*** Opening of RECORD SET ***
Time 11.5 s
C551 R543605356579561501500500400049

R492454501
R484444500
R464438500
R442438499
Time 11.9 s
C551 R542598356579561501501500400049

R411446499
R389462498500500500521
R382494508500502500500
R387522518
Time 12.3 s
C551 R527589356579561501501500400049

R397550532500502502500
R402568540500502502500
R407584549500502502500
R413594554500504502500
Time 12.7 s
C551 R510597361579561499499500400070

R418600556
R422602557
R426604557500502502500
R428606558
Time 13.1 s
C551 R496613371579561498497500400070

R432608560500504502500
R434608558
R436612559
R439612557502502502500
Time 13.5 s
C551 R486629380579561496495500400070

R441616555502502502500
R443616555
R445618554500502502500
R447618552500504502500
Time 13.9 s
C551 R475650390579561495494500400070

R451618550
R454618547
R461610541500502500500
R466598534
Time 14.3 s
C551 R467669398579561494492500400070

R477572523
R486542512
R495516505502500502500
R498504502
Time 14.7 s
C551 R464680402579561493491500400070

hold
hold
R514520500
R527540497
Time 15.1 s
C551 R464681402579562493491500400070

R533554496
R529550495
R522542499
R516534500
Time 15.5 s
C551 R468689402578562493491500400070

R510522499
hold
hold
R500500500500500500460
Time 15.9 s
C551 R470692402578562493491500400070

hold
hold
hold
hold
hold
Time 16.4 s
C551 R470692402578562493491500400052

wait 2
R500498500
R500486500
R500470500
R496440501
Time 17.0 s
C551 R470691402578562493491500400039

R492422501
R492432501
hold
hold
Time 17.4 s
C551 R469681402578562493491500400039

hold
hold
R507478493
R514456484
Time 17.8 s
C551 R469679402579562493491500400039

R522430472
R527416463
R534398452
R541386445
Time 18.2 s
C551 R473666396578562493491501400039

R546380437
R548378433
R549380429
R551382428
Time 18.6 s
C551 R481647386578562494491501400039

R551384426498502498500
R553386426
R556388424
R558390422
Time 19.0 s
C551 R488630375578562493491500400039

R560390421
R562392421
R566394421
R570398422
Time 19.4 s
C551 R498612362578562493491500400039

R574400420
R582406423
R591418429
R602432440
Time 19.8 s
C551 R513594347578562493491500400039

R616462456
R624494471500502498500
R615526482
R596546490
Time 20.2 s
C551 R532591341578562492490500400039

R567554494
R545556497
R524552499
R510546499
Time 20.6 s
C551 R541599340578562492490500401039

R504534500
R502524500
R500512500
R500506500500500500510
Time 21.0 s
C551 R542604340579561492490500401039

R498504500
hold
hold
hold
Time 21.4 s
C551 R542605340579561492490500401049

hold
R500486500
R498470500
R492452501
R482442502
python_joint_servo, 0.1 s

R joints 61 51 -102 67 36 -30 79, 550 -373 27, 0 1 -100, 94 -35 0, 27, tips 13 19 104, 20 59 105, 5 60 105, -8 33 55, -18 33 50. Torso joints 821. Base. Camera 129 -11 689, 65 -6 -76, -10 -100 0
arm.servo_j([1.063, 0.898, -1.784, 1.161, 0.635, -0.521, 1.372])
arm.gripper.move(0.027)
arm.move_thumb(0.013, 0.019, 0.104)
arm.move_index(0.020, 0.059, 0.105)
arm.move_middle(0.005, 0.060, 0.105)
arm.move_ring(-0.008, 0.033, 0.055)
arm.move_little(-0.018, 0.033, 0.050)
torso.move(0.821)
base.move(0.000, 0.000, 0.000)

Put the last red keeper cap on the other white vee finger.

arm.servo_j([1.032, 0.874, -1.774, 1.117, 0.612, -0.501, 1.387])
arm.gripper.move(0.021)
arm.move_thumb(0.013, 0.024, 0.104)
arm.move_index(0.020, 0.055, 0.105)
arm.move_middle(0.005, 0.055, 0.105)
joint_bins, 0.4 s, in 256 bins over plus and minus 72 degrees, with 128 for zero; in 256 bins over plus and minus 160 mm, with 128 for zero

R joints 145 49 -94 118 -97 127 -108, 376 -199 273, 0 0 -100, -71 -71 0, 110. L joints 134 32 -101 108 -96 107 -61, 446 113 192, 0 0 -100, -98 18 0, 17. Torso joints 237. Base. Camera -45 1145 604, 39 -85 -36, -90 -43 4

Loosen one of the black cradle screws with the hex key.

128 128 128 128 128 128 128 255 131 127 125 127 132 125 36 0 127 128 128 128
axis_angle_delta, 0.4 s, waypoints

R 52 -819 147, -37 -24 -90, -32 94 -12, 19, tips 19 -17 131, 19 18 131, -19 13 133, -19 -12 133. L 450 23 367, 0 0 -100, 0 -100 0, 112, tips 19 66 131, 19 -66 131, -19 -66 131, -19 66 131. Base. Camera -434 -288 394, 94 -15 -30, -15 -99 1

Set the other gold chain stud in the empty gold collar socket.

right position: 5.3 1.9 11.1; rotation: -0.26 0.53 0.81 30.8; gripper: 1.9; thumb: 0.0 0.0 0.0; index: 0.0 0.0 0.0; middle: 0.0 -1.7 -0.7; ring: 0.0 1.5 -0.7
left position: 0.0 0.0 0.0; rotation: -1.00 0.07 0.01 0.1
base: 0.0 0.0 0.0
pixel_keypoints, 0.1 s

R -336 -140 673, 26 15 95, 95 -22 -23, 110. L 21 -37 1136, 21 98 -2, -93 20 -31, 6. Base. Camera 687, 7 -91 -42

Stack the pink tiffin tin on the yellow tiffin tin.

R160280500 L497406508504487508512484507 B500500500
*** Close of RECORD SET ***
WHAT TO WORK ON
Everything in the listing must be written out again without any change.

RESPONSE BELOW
Time 11.5 s
C551 R543605356579561501500500400049

R492454501
R484444500
R464438500
R442438499
Time 11.9 s
C551 R542598356579561501501500400049

R411446499
R389462498500500500521
R382494508500502500500
R387522518
Time 12.3 s
C551 R527589356579561501501500400049

R397550532500502502500
R402568540500502502500
R407584549500502502500
R413594554500504502500
Time 12.7 s
C551 R510597361579561499499500400070

R418600556
R422602557
R426604557500502502500
R428606558
Time 13.1 s
C551 R496613371579561498497500400070

R432608560500504502500
R434608558
R436612559
R439612557502502502500
Time 13.5 s
C551 R486629380579561496495500400070

R441616555502502502500
R443616555
R445618554500502502500
R447618552500504502500
Time 13.9 s
C551 R475650390579561495494500400070

R451618550
R454618547
R461610541500502500500
R466598534
Time 14.3 s
C551 R467669398579561494492500400070

R477572523
R486542512
R495516505502500502500
R498504502
Time 14.7 s
C551 R464680402579561493491500400070

hold
hold
R514520500
R527540497
Time 15.1 s
C551 R464681402579562493491500400070

R533554496
R529550495
R522542499
R516534500
Time 15.5 s
C551 R468689402578562493491500400070

R510522499
hold
hold
R500500500500500500460
Time 15.9 s
C551 R470692402578562493491500400070

hold
hold
hold
hold
hold
Time 16.4 s
C551 R470692402578562493491500400052

wait 2
R500498500
R500486500
R500470500
R496440501
Time 17.0 s
C551 R470691402578562493491500400039

R492422501
R492432501
hold
hold
Time 17.4 s
C551 R469681402578562493491500400039

hold
hold
R507478493
R514456484
Time 17.8 s
C551 R469679402579562493491500400039

R522430472
R527416463
R534398452
R541386445
Time 18.2 s
C551 R473666396578562493491501400039

R546380437
R548378433
R549380429
R551382428
Time 18.6 s
C551 R481647386578562494491501400039

R551384426498502498500
R553386426
R556388424
R558390422
Time 19.0 s
C551 R488630375578562493491500400039

R560390421
R562392421
R566394421
R570398422
Time 19.4 s
C551 R498612362578562493491500400039

R574400420
R582406423
R591418429
R602432440
Time 19.8 s
C551 R513594347578562493491500400039

R616462456
R624494471500502498500
R615526482
R596546490
Time 20.2 s
C551 R532591341578562492490500400039

R567554494
R545556497
R524552499
R510546499
Time 20.6 s
C551 R541599340578562492490500401039

R504534500
R502524500
R500512500
R500506500500500500510
Time 21.0 s
C551 R542604340579561492490500401039

R498504500
hold
hold
hold
Time 21.4 s
C551 R542605340579561492490500401049

hold
R500486500
R498470500
R492452501
R482442502
python_joint_servo, 0.1 s

R joints 61 51 -102 67 36 -30 79, 550 -373 27, 0 1 -100, 94 -35 0, 27, tips 13 19 104, 20 59 105, 5 60 105, -8 33 55, -18 33 50. Torso joints 821. Base. Camera 129 -11 689, 65 -6 -76, -10 -100 0
arm.servo_j([1.063, 0.898, -1.784, 1.161, 0.635, -0.521, 1.372])
arm.gripper.move(0.027)
arm.move_thumb(0.013, 0.019, 0.104)
arm.move_index(0.020, 0.059, 0.105)
arm.move_middle(0.005, 0.060, 0.105)
arm.move_ring(-0.008, 0.033, 0.055)
arm.move_little(-0.018, 0.033, 0.050)
torso.move(0.821)
base.move(0.000, 0.000, 0.000)

Put the last red keeper cap on the other white vee finger.

arm.servo_j([1.032, 0.874, -1.774, 1.117, 0.612, -0.501, 1.387])
arm.gripper.move(0.021)
arm.move_thumb(0.013, 0.024, 0.104)
arm.move_index(0.020, 0.055, 0.105)
arm.move_middle(0.005, 0.055, 0.105)
joint_bins, 0.4 s, in 256 bins over plus and minus 72 degrees, with 128 for zero; in 256 bins over plus and minus 160 mm, with 128 for zero

R joints 145 49 -94 118 -97 127 -108, 376 -199 273, 0 0 -100, -71 -71 0, 110. L joints 134 32 -101 108 -96 107 -61, 446 113 192, 0 0 -100, -98 18 0, 17. Torso joints 237. Base. Camera -45 1145 604, 39 -85 -36, -90 -43 4

Loosen one of the black cradle screws with the hex key.

128 128 128 128 128 128 128 255 131 127 125 127 132 125 36 0 127 128 128 128
axis_angle_delta, 0.4 s, waypoints

R 52 -819 147, -37 -24 -90, -32 94 -12, 19, tips 19 -17 131, 19 18 131, -19 13 133, -19 -12 133. L 450 23 367, 0 0 -100, 0 -100 0, 112, tips 19 66 131, 19 -66 131, -19 -66 131, -19 66 131. Base. Camera -434 -288 394, 94 -15 -30, -15 -99 1

Set the other gold chain stud in the empty gold collar socket.

right position: 5.3 1.9 11.1; rotation: -0.26 0.53 0.81 30.8; gripper: 1.9; thumb: 0.0 0.0 0.0; index: 0.0 0.0 0.0; middle: 0.0 -1.7 -0.7; ring: 0.0 1.5 -0.7
left position: 0.0 0.0 0.0; rotation: -1.00 0.07 0.01 0.1
base: 0.0 0.0 0.0
pixel_keypoints, 0.1 s

R -336 -140 673, 26 15 95, 95 -22 -23, 110. L 21 -37 1136, 21 98 -2, -93 20 -31, 6. Base. Camera 687, 7 -91 -42

Stack the pink tiffin tin on the yellow tiffin tin.

R160280500 L497406508504487508512484507 B500500500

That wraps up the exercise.